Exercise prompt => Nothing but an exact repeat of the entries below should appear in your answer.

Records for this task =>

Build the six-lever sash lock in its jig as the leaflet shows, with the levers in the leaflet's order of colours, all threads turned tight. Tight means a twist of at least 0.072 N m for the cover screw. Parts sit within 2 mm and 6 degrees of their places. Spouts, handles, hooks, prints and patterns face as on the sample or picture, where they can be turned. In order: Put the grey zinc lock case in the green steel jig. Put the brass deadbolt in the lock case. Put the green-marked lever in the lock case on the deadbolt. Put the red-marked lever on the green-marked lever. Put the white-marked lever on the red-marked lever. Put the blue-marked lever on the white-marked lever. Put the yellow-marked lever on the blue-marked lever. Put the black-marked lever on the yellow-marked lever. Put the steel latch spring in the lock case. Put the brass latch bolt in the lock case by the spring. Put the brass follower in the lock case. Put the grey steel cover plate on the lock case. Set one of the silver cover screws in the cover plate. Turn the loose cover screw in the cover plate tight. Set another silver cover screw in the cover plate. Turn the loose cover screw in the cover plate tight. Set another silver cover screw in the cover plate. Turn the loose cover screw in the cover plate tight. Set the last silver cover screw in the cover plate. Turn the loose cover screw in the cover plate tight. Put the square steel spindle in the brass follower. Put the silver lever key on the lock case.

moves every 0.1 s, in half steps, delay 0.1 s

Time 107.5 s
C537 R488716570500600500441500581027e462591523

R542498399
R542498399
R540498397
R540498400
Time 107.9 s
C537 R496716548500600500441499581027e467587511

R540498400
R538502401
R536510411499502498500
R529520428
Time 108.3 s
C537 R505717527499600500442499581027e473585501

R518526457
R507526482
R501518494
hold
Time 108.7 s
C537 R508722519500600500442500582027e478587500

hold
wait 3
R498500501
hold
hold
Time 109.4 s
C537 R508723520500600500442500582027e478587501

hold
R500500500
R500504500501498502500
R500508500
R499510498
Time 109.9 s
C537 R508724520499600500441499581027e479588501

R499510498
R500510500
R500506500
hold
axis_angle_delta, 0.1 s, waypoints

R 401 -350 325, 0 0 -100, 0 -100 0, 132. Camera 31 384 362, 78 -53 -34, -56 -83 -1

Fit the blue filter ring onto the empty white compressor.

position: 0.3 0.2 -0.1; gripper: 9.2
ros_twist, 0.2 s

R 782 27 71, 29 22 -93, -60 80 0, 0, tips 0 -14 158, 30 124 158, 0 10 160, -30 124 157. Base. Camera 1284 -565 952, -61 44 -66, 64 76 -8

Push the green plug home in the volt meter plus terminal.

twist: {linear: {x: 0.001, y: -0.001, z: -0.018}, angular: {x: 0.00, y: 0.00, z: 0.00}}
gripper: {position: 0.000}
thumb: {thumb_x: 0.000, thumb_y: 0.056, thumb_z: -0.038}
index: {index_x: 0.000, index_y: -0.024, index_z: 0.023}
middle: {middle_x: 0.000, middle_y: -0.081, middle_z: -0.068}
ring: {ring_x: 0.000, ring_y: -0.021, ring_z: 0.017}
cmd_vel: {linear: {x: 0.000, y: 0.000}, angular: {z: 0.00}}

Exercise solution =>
Build the six-lever sash lock in its jig as the leaflet shows, with the levers in the leaflet's order of colours, all threads turned tight. Tight means a twist of at least 0.072 N m for the cover screw. Parts sit within 2 mm and 6 degrees of their places. Spouts, handles, hooks, prints and patterns face as on the sample or picture, where they can be turned. In order: Put the grey zinc lock case in the green steel jig. Put the brass deadbolt in the lock case. Put the green-marked lever in the lock case on the deadbolt. Put the red-marked lever on the green-marked lever. Put the white-marked lever on the red-marked lever. Put the blue-marked lever on the white-marked lever. Put the yellow-marked lever on the blue-marked lever. Put the black-marked lever on the yellow-marked lever. Put the steel latch spring in the lock case. Put the brass latch bolt in the lock case by the spring. Put the brass follower in the lock case. Put the grey steel cover plate on the lock case. Set one of the silver cover screws in the cover plate. Turn the loose cover screw in the cover plate tight. Set another silver cover screw in the cover plate. Turn the loose cover screw in the cover plate tight. Set another silver cover screw in the cover plate. Turn the loose cover screw in the cover plate tight. Set the last silver cover screw in the cover plate. Turn the loose cover screw in the cover plate tight. Put the square steel spindle in the brass follower. Put the silver lever key on the lock case.

moves every 0.1 s, in half steps, delay 0.1 s

Time 107.5 s
C537 R488716570500600500441500581027e462591523

R542498399
R542498399
R540498397
R540498400
Time 107.9 s
C537 R496716548500600500441499581027e467587511

R540498400
R538502401
R536510411499502498500
R529520428
Time 108.3 s
C537 R505717527499600500442499581027e473585501

R518526457
R507526482
R501518494
hold
Time 108.7 s
C537 R508722519500600500442500582027e478587500

hold
wait 3
R498500501
hold
hold
Time 109.4 s
C537 R508723520500600500442500582027e478587501

hold
R500500500
R500504500501498502500
R500508500
R499510498
Time 109.9 s
C537 R508724520499600500441499581027e479588501

R499510498
R500510500
R500506500
hold
axis_angle_delta, 0.1 s, waypoints

R 401 -350 325, 0 0 -100, 0 -100 0, 132. Camera 31 384 362, 78 -53 -34, -56 -83 -1

Fit the blue filter ring onto the empty white compressor.

position: 0.3 0.2 -0.1; gripper: 9.2
ros_twist, 0.2 s

R 782 27 71, 29 22 -93, -60 80 0, 0, tips 0 -14 158, 30 124 158, 0 10 160, -30 124 157. Base. Camera 1284 -565 952, -61 44 -66, 64 76 -8

Push the green plug home in the volt meter plus terminal.

twist: {linear: {x: 0.001, y: -0.001, z: -0.018}, angular: {x: 0.00, y: 0.00, z: 0.00}}
gripper: {position: 0.000}
thumb: {thumb_x: 0.000, thumb_y: 0.056, thumb_z: -0.038}
index: {index_x: 0.000, index_y: -0.024, index_z: 0.023}
middle: {middle_x: 0.000, middle_y: -0.081, middle_z: -0.068}
ring: {ring_x: 0.000, ring_y: -0.021, ring_z: 0.017}
cmd_vel: {linear: {x: 0.000, y: 0.000}, angular: {z: 0.00}}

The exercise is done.